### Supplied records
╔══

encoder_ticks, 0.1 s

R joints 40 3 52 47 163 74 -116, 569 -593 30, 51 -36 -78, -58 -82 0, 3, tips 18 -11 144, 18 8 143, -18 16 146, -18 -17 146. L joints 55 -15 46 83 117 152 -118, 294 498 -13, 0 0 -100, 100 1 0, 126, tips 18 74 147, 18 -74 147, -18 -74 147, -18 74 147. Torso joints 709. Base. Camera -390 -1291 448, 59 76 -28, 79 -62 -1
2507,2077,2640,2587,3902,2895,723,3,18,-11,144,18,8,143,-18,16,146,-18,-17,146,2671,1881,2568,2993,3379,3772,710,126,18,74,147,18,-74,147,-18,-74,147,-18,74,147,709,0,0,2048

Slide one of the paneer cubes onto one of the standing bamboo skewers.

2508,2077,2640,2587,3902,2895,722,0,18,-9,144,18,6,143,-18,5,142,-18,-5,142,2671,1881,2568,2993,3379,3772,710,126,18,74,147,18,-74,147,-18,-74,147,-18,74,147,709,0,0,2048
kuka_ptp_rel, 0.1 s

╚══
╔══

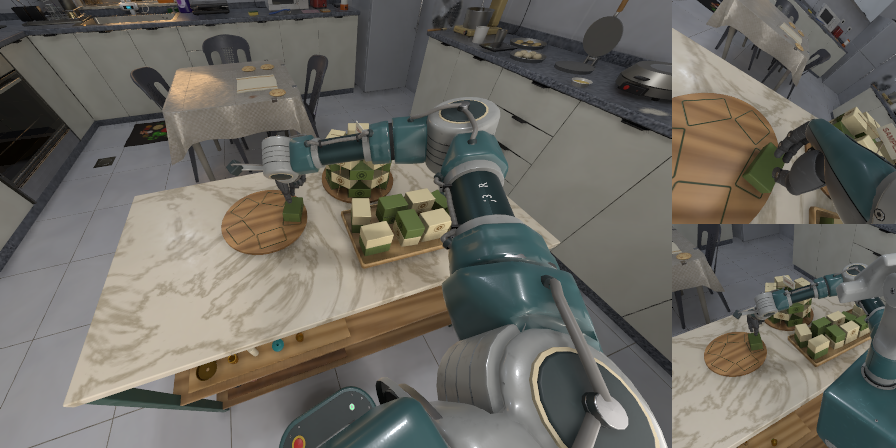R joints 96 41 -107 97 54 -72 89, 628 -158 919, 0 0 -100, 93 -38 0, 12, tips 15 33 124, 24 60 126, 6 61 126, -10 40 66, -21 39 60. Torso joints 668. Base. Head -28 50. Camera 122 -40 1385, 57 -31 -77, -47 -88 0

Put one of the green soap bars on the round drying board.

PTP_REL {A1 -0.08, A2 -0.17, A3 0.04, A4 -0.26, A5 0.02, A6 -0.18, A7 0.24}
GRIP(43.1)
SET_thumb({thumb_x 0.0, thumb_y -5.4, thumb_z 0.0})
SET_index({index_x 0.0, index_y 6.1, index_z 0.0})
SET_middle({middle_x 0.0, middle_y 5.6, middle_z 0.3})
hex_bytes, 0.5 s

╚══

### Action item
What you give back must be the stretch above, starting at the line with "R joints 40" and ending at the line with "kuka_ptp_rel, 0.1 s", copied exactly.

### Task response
R joints 40 3 52 47 163 74 -116, 569 -593 30, 51 -36 -78, -58 -82 0, 3, tips 18 -11 144, 18 8 143, -18 16 146, -18 -17 146. L joints 55 -15 46 83 117 152 -118, 294 498 -13, 0 0 -100, 100 1 0, 126, tips 18 74 147, 18 -74 147, -18 -74 147, -18 74 147. Torso joints 709. Base. Camera -390 -1291 448, 59 76 -28, 79 -62 -1
2507,2077,2640,2587,3902,2895,723,3,18,-11,144,18,8,143,-18,16,146,-18,-17,146,2671,1881,2568,2993,3379,3772,710,126,18,74,147,18,-74,147,-18,-74,147,-18,74,147,709,0,0,2048

Slide one of the paneer cubes onto one of the standing bamboo skewers.

2508,2077,2640,2587,3902,2895,722,0,18,-9,144,18,6,143,-18,5,142,-18,-5,142,2671,1881,2568,2993,3379,3772,710,126,18,74,147,18,-74,147,-18,-74,147,-18,74,147,709,0,0,2048
kuka_ptp_rel, 0.1 s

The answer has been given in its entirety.